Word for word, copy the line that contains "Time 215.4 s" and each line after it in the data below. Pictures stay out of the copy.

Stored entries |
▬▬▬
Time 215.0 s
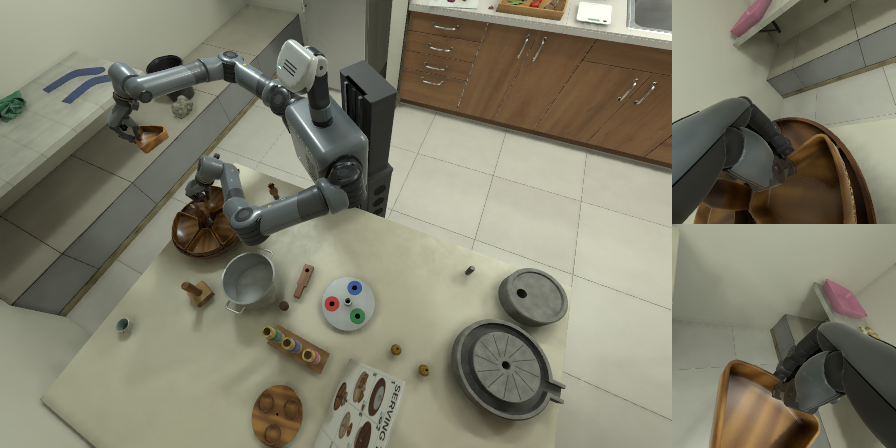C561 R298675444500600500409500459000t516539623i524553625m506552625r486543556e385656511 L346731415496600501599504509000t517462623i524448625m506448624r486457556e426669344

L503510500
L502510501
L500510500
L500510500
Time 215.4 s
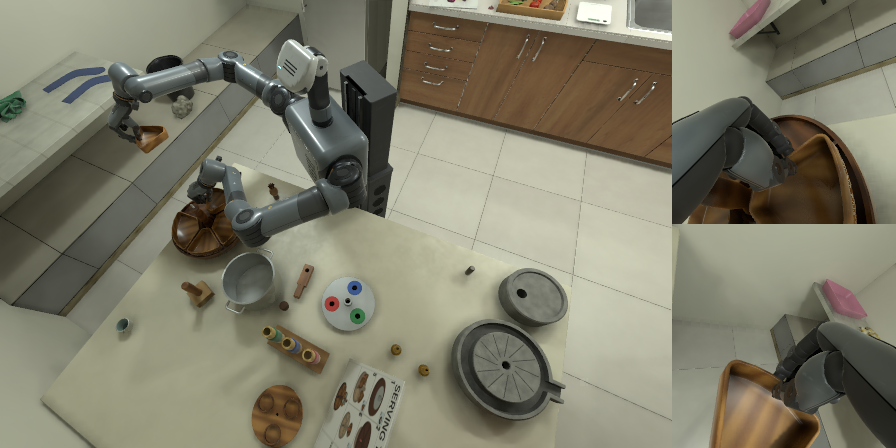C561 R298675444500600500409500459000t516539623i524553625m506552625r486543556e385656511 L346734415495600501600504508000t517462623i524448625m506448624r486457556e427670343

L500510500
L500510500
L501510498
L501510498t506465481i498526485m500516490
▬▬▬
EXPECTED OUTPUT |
Time 215.4 s
C561 R298675444500600500409500459000t516539623i524553625m506552625r486543556e385656511 L346734415495600501600504508000t517462623i524448625m506448624r486457556e427670343

L500510500
L500510500
L501510498
L501510498t506465481i498526485m500516490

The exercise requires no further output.